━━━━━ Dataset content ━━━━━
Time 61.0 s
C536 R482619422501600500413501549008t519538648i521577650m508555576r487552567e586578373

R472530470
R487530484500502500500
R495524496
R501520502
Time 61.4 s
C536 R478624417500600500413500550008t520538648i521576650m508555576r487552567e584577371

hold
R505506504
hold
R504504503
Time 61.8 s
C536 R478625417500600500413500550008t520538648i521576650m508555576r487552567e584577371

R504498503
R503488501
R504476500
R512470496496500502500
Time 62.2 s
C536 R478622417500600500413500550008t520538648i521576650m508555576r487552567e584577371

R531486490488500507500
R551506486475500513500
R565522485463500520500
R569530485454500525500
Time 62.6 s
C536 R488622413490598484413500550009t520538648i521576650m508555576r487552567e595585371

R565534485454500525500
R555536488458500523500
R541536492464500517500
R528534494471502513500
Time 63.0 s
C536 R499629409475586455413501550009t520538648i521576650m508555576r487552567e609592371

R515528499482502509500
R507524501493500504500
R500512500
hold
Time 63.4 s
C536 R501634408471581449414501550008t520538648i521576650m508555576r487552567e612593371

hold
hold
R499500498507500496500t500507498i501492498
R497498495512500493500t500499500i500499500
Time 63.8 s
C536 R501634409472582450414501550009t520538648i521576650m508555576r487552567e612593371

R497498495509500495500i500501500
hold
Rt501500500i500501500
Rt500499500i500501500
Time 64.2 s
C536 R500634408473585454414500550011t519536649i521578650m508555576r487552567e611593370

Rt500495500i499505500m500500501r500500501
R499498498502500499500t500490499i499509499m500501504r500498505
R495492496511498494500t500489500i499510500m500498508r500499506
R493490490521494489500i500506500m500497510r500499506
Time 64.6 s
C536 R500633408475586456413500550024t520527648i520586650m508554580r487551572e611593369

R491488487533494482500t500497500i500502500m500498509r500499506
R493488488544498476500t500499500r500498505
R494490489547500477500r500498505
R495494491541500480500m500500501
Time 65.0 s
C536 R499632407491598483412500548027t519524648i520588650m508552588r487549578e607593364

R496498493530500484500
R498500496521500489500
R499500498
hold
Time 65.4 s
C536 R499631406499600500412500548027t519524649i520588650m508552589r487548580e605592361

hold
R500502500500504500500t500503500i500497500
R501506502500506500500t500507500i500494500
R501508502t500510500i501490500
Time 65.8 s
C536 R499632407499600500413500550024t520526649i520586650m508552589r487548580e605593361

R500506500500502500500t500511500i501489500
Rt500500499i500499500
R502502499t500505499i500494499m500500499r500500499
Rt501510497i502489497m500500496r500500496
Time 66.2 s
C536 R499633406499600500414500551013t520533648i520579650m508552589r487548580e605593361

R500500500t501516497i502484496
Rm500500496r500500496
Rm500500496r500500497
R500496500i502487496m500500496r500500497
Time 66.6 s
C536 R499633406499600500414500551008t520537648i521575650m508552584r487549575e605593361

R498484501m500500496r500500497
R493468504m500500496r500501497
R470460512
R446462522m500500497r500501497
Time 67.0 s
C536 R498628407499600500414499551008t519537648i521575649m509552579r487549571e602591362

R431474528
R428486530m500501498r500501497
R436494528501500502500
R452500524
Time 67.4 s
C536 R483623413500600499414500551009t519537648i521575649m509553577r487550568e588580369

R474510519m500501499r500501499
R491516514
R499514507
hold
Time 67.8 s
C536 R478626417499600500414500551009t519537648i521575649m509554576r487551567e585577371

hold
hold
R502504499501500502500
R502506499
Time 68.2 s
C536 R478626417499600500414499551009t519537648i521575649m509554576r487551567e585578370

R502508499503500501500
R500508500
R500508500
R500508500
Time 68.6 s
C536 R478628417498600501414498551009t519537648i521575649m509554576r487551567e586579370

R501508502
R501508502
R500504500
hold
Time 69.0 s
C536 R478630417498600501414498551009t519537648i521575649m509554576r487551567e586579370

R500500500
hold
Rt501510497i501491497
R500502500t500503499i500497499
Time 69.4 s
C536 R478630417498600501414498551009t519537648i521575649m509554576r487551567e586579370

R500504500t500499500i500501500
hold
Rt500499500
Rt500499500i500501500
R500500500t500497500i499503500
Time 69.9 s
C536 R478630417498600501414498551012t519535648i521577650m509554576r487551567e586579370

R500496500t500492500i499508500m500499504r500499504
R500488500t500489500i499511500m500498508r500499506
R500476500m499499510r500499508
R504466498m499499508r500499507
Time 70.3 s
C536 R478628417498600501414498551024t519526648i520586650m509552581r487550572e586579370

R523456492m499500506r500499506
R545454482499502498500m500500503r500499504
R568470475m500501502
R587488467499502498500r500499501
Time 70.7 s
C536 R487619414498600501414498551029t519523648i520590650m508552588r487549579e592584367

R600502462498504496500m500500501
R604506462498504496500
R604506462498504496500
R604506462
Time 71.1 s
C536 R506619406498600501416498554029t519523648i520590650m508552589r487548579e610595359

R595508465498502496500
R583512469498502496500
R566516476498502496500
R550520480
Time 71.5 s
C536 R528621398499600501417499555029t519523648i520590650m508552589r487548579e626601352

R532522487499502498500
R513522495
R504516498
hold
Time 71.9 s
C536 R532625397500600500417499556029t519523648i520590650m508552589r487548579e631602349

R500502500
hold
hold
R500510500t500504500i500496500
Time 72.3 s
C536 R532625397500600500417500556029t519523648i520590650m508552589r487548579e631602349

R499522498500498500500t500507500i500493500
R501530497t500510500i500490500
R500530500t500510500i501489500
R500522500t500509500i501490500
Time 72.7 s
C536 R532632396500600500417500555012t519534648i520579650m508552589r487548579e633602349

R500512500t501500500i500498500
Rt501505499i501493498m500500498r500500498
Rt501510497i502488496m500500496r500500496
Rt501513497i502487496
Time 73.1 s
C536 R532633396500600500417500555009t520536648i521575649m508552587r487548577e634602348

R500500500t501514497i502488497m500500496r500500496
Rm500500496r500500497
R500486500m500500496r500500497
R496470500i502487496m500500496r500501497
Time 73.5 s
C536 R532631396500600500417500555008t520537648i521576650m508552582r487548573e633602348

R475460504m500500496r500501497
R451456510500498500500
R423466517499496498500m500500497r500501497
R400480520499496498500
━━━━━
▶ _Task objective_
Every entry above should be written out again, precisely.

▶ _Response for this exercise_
Time 61.0 s
C536 R482619422501600500413501549008t519538648i521577650m508555576r487552567e586578373

R472530470
R487530484500502500500
R495524496
R501520502
Time 61.4 s
C536 R478624417500600500413500550008t520538648i521576650m508555576r487552567e584577371

hold
R505506504
hold
R504504503
Time 61.8 s
C536 R478625417500600500413500550008t520538648i521576650m508555576r487552567e584577371

R504498503
R503488501
R504476500
R512470496496500502500
Time 62.2 s
C536 R478622417500600500413500550008t520538648i521576650m508555576r487552567e584577371

R531486490488500507500
R551506486475500513500
R565522485463500520500
R569530485454500525500
Time 62.6 s
C536 R488622413490598484413500550009t520538648i521576650m508555576r487552567e595585371

R565534485454500525500
R555536488458500523500
R541536492464500517500
R528534494471502513500
Time 63.0 s
C536 R499629409475586455413501550009t520538648i521576650m508555576r487552567e609592371

R515528499482502509500
R507524501493500504500
R500512500
hold
Time 63.4 s
C536 R501634408471581449414501550008t520538648i521576650m508555576r487552567e612593371

hold
hold
R499500498507500496500t500507498i501492498
R497498495512500493500t500499500i500499500
Time 63.8 s
C536 R501634409472582450414501550009t520538648i521576650m508555576r487552567e612593371

R497498495509500495500i500501500
hold
Rt501500500i500501500
Rt500499500i500501500
Time 64.2 s
C536 R500634408473585454414500550011t519536649i521578650m508555576r487552567e611593370

Rt500495500i499505500m500500501r500500501
R499498498502500499500t500490499i499509499m500501504r500498505
R495492496511498494500t500489500i499510500m500498508r500499506
R493490490521494489500i500506500m500497510r500499506
Time 64.6 s
C536 R500633408475586456413500550024t520527648i520586650m508554580r487551572e611593369

R491488487533494482500t500497500i500502500m500498509r500499506
R493488488544498476500t500499500r500498505
R494490489547500477500r500498505
R495494491541500480500m500500501
Time 65.0 s
C536 R499632407491598483412500548027t519524648i520588650m508552588r487549578e607593364

R496498493530500484500
R498500496521500489500
R499500498
hold
Time 65.4 s
C536 R499631406499600500412500548027t519524649i520588650m508552589r487548580e605592361

hold
R500502500500504500500t500503500i500497500
R501506502500506500500t500507500i500494500
R501508502t500510500i501490500
Time 65.8 s
C536 R499632407499600500413500550024t520526649i520586650m508552589r487548580e605593361

R500506500500502500500t500511500i501489500
Rt500500499i500499500
R502502499t500505499i500494499m500500499r500500499
Rt501510497i502489497m500500496r500500496
Time 66.2 s
C536 R499633406499600500414500551013t520533648i520579650m508552589r487548580e605593361

R500500500t501516497i502484496
Rm500500496r500500496
Rm500500496r500500497
R500496500i502487496m500500496r500500497
Time 66.6 s
C536 R499633406499600500414500551008t520537648i521575650m508552584r487549575e605593361

R498484501m500500496r500500497
R493468504m500500496r500501497
R470460512
R446462522m500500497r500501497
Time 67.0 s
C536 R498628407499600500414499551008t519537648i521575649m509552579r487549571e602591362

R431474528
R428486530m500501498r500501497
R436494528501500502500
R452500524
Time 67.4 s
C536 R483623413500600499414500551009t519537648i521575649m509553577r487550568e588580369

R474510519m500501499r500501499
R491516514
R499514507
hold
Time 67.8 s
C536 R478626417499600500414500551009t519537648i521575649m509554576r487551567e585577371

hold
hold
R502504499501500502500
R502506499
Time 68.2 s
C536 R478626417499600500414499551009t519537648i521575649m509554576r487551567e585578370

R502508499503500501500
R500508500
R500508500
R500508500
Time 68.6 s
C536 R478628417498600501414498551009t519537648i521575649m509554576r487551567e586579370

R501508502
R501508502
R500504500
hold
Time 69.0 s
C536 R478630417498600501414498551009t519537648i521575649m509554576r487551567e586579370

R500500500
hold
Rt501510497i501491497
R500502500t500503499i500497499
Time 69.4 s
C536 R478630417498600501414498551009t519537648i521575649m509554576r487551567e586579370

R500504500t500499500i500501500
hold
Rt500499500
Rt500499500i500501500
R500500500t500497500i499503500
Time 69.9 s
C536 R478630417498600501414498551012t519535648i521577650m509554576r487551567e586579370

R500496500t500492500i499508500m500499504r500499504
R500488500t500489500i499511500m500498508r500499506
R500476500m499499510r500499508
R504466498m499499508r500499507
Time 70.3 s
C536 R478628417498600501414498551024t519526648i520586650m509552581r487550572e586579370

R523456492m499500506r500499506
R545454482499502498500m500500503r500499504
R568470475m500501502
R587488467499502498500r500499501
Time 70.7 s
C536 R487619414498600501414498551029t519523648i520590650m508552588r487549579e592584367

R600502462498504496500m500500501
R604506462498504496500
R604506462498504496500
R604506462
Time 71.1 s
C536 R506619406498600501416498554029t519523648i520590650m508552589r487548579e610595359

R595508465498502496500
R583512469498502496500
R566516476498502496500
R550520480
Time 71.5 s
C536 R528621398499600501417499555029t519523648i520590650m508552589r487548579e626601352

R532522487499502498500
R513522495
R504516498
hold
Time 71.9 s
C536 R532625397500600500417499556029t519523648i520590650m508552589r487548579e631602349

R500502500
hold
hold
R500510500t500504500i500496500
Time 72.3 s
C536 R532625397500600500417500556029t519523648i520590650m508552589r487548579e631602349

R499522498500498500500t500507500i500493500
R501530497t500510500i500490500
R500530500t500510500i501489500
R500522500t500509500i501490500
Time 72.7 s
C536 R532632396500600500417500555012t519534648i520579650m508552589r487548579e633602349

R500512500t501500500i500498500
Rt501505499i501493498m500500498r500500498
Rt501510497i502488496m500500496r500500496
Rt501513497i502487496
Time 73.1 s
C536 R532633396500600500417500555009t520536648i521575649m508552587r487548577e634602348

R500500500t501514497i502488497m500500496r500500496
Rm500500496r500500497
R500486500m500500496r500500497
R496470500i502487496m500500496r500501497
Time 73.5 s
C536 R532631396500600500417500555008t520537648i521576650m508552582r487548573e633602348

R475460504m500500496r500501497
R451456510500498500500
R423466517499496498500m500500497r500501497
R400480520499496498500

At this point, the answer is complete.